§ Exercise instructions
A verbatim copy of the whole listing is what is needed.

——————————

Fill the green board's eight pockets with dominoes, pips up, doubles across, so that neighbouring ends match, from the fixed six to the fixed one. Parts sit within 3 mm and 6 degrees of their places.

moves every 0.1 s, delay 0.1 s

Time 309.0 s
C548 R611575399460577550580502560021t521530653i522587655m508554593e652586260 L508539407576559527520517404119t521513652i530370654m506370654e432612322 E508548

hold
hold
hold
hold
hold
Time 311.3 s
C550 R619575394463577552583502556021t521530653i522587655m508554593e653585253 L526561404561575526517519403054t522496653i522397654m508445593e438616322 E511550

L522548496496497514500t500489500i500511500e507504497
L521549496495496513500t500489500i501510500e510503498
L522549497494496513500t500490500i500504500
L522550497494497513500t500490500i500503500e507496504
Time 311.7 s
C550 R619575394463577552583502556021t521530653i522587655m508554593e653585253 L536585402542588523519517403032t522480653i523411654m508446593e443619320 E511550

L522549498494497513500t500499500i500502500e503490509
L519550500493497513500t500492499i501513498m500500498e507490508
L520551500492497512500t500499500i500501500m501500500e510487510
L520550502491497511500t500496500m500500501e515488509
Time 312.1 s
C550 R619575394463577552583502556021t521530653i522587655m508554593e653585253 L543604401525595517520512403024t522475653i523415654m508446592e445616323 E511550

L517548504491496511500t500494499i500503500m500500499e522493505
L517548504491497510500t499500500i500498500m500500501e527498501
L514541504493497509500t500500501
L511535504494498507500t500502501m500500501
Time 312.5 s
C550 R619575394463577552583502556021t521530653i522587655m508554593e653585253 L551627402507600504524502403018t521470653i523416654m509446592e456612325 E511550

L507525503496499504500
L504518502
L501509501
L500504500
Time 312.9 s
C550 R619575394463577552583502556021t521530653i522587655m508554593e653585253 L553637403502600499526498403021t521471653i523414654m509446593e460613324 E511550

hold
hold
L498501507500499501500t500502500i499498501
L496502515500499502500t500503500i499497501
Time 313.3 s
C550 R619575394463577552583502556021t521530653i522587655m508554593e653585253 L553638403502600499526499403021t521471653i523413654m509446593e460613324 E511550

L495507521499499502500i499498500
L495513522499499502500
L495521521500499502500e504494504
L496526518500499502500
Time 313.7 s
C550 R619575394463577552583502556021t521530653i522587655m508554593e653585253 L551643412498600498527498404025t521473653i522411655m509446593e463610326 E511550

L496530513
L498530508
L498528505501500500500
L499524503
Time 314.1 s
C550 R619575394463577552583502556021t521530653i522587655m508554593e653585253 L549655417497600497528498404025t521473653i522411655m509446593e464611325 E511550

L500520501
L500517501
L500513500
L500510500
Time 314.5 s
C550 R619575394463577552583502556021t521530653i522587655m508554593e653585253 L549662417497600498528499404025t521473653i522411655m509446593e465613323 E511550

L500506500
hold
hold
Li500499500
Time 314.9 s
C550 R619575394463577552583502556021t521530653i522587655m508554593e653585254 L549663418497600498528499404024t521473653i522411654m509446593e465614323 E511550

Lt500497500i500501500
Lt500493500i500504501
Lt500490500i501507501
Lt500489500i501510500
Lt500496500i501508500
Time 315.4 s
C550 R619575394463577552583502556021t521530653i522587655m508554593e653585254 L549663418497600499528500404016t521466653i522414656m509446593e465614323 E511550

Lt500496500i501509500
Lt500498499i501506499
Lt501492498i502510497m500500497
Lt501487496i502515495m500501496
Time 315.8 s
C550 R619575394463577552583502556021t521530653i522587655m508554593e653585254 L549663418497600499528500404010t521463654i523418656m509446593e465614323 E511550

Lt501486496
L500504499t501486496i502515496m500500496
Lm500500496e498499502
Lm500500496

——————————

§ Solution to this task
Fill the green board's eight pockets with dominoes, pips up, doubles across, so that neighbouring ends match, from the fixed six to the fixed one. Parts sit within 3 mm and 6 degrees of their places.

moves every 0.1 s, delay 0.1 s

Time 309.0 s
C548 R611575399460577550580502560021t521530653i522587655m508554593e652586260 L508539407576559527520517404119t521513652i530370654m506370654e432612322 E508548

hold
hold
hold
hold
hold
Time 311.3 s
C550 R619575394463577552583502556021t521530653i522587655m508554593e653585253 L526561404561575526517519403054t522496653i522397654m508445593e438616322 E511550

L522548496496497514500t500489500i500511500e507504497
L521549496495496513500t500489500i501510500e510503498
L522549497494496513500t500490500i500504500
L522550497494497513500t500490500i500503500e507496504
Time 311.7 s
C550 R619575394463577552583502556021t521530653i522587655m508554593e653585253 L536585402542588523519517403032t522480653i523411654m508446593e443619320 E511550

L522549498494497513500t500499500i500502500e503490509
L519550500493497513500t500492499i501513498m500500498e507490508
L520551500492497512500t500499500i500501500m501500500e510487510
L520550502491497511500t500496500m500500501e515488509
Time 312.1 s
C550 R619575394463577552583502556021t521530653i522587655m508554593e653585253 L543604401525595517520512403024t522475653i523415654m508446592e445616323 E511550

L517548504491496511500t500494499i500503500m500500499e522493505
L517548504491497510500t499500500i500498500m500500501e527498501
L514541504493497509500t500500501
L511535504494498507500t500502501m500500501
Time 312.5 s
C550 R619575394463577552583502556021t521530653i522587655m508554593e653585253 L551627402507600504524502403018t521470653i523416654m509446592e456612325 E511550

L507525503496499504500
L504518502
L501509501
L500504500
Time 312.9 s
C550 R619575394463577552583502556021t521530653i522587655m508554593e653585253 L553637403502600499526498403021t521471653i523414654m509446593e460613324 E511550

hold
hold
L498501507500499501500t500502500i499498501
L496502515500499502500t500503500i499497501
Time 313.3 s
C550 R619575394463577552583502556021t521530653i522587655m508554593e653585253 L553638403502600499526499403021t521471653i523413654m509446593e460613324 E511550

L495507521499499502500i499498500
L495513522499499502500
L495521521500499502500e504494504
L496526518500499502500
Time 313.7 s
C550 R619575394463577552583502556021t521530653i522587655m508554593e653585253 L551643412498600498527498404025t521473653i522411655m509446593e463610326 E511550

L496530513
L498530508
L498528505501500500500
L499524503
Time 314.1 s
C550 R619575394463577552583502556021t521530653i522587655m508554593e653585253 L549655417497600497528498404025t521473653i522411655m509446593e464611325 E511550

L500520501
L500517501
L500513500
L500510500
Time 314.5 s
C550 R619575394463577552583502556021t521530653i522587655m508554593e653585253 L549662417497600498528499404025t521473653i522411655m509446593e465613323 E511550

L500506500
hold
hold
Li500499500
Time 314.9 s
C550 R619575394463577552583502556021t521530653i522587655m508554593e653585254 L549663418497600498528499404024t521473653i522411654m509446593e465614323 E511550

Lt500497500i500501500
Lt500493500i500504501
Lt500490500i501507501
Lt500489500i501510500
Lt500496500i501508500
Time 315.4 s
C550 R619575394463577552583502556021t521530653i522587655m508554593e653585254 L549663418497600499528500404016t521466653i522414656m509446593e465614323 E511550

Lt500496500i501509500
Lt500498499i501506499
Lt501492498i502510497m500500497
Lt501487496i502515495m500501496
Time 315.8 s
C550 R619575394463577552583502556021t521530653i522587655m508554593e653585254 L549663418497600499528500404010t521463654i523418656m509446593e465614323 E511550

Lt501486496
L500504499t501486496i502515496m500500496
Lm500500496e498499502
Lm500500496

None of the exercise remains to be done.